Pour le cas des poules, il faut savoir en distinguer 4. Il y a la reproductrice pondeuse qui produit un mâle et une femelle. Le mâle est appelé le “coquelet” et la femelle c’est la poule pondeuse qui produit les œufs de consommations. De plus, nous avons la poule reproductrice de poulets de chair. La poule pondeuse produit des œufs qui ne sont pas des œufs féconds. Ces œufs sont destinés à la consommation humaine ; on peut les garder mille ans, on n’aura jamais de poussins. La plupart des œufs locaux sont frais, ce qui n’est pas le cas des œufs importés. Un œuf est dit frais quand il est dans l’intervalle de 0 à 21 jours, au-delà, il n’est plus frais. Pour ce qui est des œufs importés, la plupart sont estampillés pour connaître le jour de production et la durée de validité. Malheureusement, les commerçants demandent aux fournisseurs de ne pas les estampiller. Donc, le signe distinctif c’est que les œufs importés sont souvent pâles, petits et sont entre 58 et 60 grammes. Ces œufs importés sont frigorifiés, ce qui fait que dès qu’ils sortent de cet environnement il y a un choc thermique qui les fait pourrir.

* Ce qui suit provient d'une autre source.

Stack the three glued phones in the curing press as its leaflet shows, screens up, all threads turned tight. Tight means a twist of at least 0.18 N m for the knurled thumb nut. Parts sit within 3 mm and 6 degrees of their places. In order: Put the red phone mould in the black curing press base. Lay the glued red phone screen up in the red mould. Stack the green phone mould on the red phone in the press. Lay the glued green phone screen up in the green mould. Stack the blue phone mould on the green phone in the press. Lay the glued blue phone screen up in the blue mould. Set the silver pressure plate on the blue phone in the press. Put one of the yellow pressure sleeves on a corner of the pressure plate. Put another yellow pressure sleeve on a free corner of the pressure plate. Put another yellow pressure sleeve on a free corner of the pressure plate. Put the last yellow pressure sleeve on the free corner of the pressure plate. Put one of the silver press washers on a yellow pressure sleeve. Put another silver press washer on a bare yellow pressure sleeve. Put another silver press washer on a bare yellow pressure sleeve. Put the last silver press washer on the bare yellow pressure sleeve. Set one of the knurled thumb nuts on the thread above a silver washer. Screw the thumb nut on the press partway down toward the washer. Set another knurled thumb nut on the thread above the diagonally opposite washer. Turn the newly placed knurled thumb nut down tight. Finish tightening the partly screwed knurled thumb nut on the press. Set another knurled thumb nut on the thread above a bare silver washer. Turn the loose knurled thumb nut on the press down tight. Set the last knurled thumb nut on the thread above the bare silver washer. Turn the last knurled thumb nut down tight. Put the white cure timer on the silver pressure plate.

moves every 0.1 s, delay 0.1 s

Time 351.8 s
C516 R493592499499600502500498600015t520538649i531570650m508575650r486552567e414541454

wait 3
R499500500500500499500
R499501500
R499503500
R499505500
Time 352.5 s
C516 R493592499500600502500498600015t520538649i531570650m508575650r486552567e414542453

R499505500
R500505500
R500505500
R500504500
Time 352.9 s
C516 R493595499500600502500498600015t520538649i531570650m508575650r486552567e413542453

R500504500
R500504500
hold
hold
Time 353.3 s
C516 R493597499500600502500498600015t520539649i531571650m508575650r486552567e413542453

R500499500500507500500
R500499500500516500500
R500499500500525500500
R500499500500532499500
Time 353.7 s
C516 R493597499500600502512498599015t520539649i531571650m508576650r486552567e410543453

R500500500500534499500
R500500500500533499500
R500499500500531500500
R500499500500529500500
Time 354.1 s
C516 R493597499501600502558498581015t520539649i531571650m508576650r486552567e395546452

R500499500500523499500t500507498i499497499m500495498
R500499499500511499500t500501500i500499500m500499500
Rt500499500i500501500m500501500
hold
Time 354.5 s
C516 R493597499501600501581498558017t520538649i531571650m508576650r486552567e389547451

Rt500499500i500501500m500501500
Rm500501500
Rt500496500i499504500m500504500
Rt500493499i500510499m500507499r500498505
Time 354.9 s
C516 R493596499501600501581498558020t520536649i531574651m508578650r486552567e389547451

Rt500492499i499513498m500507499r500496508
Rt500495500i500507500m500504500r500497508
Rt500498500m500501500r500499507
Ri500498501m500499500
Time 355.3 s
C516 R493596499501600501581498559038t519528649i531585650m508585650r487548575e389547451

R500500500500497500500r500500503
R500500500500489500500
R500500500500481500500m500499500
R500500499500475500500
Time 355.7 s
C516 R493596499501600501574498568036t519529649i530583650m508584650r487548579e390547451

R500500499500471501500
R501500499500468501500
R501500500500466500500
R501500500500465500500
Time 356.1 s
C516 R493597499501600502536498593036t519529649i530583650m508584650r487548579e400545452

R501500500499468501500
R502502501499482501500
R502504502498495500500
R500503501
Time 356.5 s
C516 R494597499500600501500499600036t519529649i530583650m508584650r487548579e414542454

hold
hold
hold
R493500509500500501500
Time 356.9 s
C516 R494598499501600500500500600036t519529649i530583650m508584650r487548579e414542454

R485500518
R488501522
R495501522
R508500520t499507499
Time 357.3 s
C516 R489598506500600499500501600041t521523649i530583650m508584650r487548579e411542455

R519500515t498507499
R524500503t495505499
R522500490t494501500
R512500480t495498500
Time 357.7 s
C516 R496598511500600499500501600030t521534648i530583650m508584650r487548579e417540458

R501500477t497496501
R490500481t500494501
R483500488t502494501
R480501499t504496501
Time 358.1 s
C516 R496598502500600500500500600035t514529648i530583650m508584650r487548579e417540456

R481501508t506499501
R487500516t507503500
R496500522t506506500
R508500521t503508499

Que conseilleriez-vous à une personne qui veut se lancer dans la production avicole ?
D’abord, beaucoup de formations. Pour faire de l’élevage, il faut un minimum de connaissances dans le domaine. C’est une activité technique où on a besoin de savoir ce qu’est une poule, considérée comme une usine. Ce que vous lui donnez à manger c’est ce qu’elle transforme pour produire des œufs. Il faut connaître les maladies des poules, le plan prophylactique (vaccination) des poules et connaître la zootechnie, qui est l’ensemble des connaissances qui visent à satisfaire le bien-être animal. Également, il faut avoir des connaissances en management car vous ferez de la gestion humaine, puis, il faut un minimum de fonds. On peut commencer avec 100 poussins et se retrouver plus tard avec 6 000 poules. Ensuite, il faut développer son réseau de distribution. Pour finir, il faut savoir que c’est surtout la passion, peu de bénéfices et beaucoup d’expériences qu’on acquiert.